By Cynthia Ramnarace
Being awakened by a crying newborn night after night takes a toll. But parents take comfort in knowing baby will eventually sleep through the night—and that they will, too.
But what about obstetricians, who spend their nights attending births? Have you wondered how your ob/gyn can deliver babies in the middle of the night and still see patients, perform surgery, and deliver more babies the next day, year after year?
Scheduling, obstetricians say, is the secret.
The average ob/gyn works just a few nights out of each month. Diep Nguyen, M.D., is 1 of 30 physicians at Kaiser Permanente Bellflower Medical Center in Bellflower, CA, and is on call four nights per month. Alice Hirata, M.D., one of eight physicians at Virginia Women’s Center in Richmond, VA, is on call every sixth night. Both doctors, who are also mothers, say this helps them balance work and family and still get rest.
“When I was in a smaller practice I was coming in every night,” Nguyen says. “I could be in the middle of dinner and someone would go into labor. But now, I stay at the hospital four or five nights a month. I prefer it this way. I’m not going to miss any deliveries. I’m right there.”
Ob/gyns say that although this means a woman in labor may not get her first-choice doctor, she will get one that is up to the task. When an obstetrician is on call, it’s for 24 hours at most. That might seem like a long time, but during their residencies most ob/gyns endured much longer hours. “The idea was that getting used to working under those sleepless conditions would prepare you for practice,” says Camilo Gonima, M.D., an ob/gyn at Institute for Women’s Health in San Antonio, TX.
Every doctor has techniques for getting through those 24-hour shifts. Gomila tries to get some extra sleep the night before, and he admits to keeping Dr. Pepper and fresh pots of coffee handy. The hospital’s sleep rooms also help, letting him grab some shut-eye as he waits for laboring women to be ready to deliver. “And I know that if I couldn’t take care of a patient, I could ask one of my partners to cover for me,” Gomila says. “Our first priority is always safety.”
So how do the solo practitioners manage? “I am quite often up in the middle of the night,” says Katherine L. Williams, M.D., of Women’s Health and Wellness in Covington, LA, who delivers five to six babies each week. “You learn to live with it and get sleep while you can.” On weekends, Williams rotates with other ob/gyns at her hospital so she can get time with her family.
When a doctor lives close to the hospital, she’ll often wait at home until a mother is close to or at full dilation. But laboring moms needn’t worry. “Nurses do not hesitate to call [doctors],” Gomila says. “If there is any concern about the baby’s or the mother’s well-being, I will come in to assess the situation immediately.” Many doctors can also keep track of patients directly by -monitoring fetal heart rhythms with their office computers or PDAs.
A mother’s pain-management decisions also factor into her ob/gyn’s schedule. If labor is progressing normally and a woman has an epidural, most physicians won’t arrive until she is ready to push.

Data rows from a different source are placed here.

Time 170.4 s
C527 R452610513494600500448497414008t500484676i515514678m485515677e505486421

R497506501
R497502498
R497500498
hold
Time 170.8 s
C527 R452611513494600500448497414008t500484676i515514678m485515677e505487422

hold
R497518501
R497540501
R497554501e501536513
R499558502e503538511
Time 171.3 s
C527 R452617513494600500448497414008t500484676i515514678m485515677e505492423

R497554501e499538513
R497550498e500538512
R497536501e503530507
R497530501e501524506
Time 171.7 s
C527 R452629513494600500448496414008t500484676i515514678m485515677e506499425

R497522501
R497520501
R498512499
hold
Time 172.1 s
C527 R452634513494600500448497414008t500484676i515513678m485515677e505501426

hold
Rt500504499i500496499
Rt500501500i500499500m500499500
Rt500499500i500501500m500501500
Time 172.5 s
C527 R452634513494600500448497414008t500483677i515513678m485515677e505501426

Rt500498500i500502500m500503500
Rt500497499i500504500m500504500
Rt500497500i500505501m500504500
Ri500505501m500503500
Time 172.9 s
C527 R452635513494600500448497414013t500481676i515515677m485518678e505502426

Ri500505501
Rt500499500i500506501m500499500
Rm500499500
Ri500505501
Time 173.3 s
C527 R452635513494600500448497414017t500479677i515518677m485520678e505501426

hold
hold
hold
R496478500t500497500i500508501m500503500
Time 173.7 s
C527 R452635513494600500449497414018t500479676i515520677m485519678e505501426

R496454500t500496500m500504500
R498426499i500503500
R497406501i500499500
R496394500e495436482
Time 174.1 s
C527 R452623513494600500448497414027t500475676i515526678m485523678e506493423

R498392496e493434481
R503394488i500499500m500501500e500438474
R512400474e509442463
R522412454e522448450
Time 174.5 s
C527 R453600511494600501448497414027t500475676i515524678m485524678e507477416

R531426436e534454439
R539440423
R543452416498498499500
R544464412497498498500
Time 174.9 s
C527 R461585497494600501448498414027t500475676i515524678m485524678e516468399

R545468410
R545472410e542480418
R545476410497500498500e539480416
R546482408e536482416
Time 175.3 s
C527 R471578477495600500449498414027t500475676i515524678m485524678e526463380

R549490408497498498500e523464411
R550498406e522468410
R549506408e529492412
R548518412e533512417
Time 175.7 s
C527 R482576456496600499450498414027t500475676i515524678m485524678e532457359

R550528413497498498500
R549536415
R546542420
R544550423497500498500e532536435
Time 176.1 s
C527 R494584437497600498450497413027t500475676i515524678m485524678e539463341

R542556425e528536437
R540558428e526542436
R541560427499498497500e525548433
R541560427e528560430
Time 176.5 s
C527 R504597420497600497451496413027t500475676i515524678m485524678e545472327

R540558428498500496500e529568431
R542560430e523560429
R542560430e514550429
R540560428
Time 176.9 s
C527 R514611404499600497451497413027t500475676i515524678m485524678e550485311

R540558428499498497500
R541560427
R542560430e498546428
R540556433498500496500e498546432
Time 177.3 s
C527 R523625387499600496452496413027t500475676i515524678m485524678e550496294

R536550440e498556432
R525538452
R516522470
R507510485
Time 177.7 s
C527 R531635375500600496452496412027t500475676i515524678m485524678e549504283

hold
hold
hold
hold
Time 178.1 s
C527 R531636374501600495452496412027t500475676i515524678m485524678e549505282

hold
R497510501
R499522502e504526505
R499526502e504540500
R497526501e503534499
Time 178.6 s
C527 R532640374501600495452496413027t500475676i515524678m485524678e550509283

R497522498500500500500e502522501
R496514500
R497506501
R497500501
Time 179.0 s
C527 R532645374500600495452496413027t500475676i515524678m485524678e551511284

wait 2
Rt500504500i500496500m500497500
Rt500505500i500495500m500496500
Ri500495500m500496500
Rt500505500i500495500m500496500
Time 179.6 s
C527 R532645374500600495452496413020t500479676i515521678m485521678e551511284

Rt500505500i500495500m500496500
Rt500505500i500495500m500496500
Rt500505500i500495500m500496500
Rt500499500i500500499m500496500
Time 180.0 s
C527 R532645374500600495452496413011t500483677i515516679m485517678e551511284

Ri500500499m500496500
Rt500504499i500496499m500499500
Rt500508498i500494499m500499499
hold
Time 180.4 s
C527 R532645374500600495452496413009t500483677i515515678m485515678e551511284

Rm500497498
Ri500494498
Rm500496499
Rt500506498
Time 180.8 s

But women who’ve declined pain medication can’t wait to start pushing, so the doctor might arrive a little earlier or remain at the hospital so she can be there if labor progresses quickly.
And deliveries are just one part of an ob/gyn’s daily work. Their myriad duties also include examinations in the office, scheduled surgeries, visiting new mothers, and caring for patients who’ve had miscarriages. The schedule is hectic, but the exhilarating nature of the job makes the juggling -worthwhile, Hirata says. “Most of us in obstetrics realize that this is a 24/7 business,” she says. “We are energized by the uniqueness and the excitement of that moment.”
Cynthia Ramnarace was very happy that her own obstetrician was the one on call for her daughter Mira’s Fourth of July birth. She writes about women’s and children’s health from her homebase in Rockaway Beach, NY.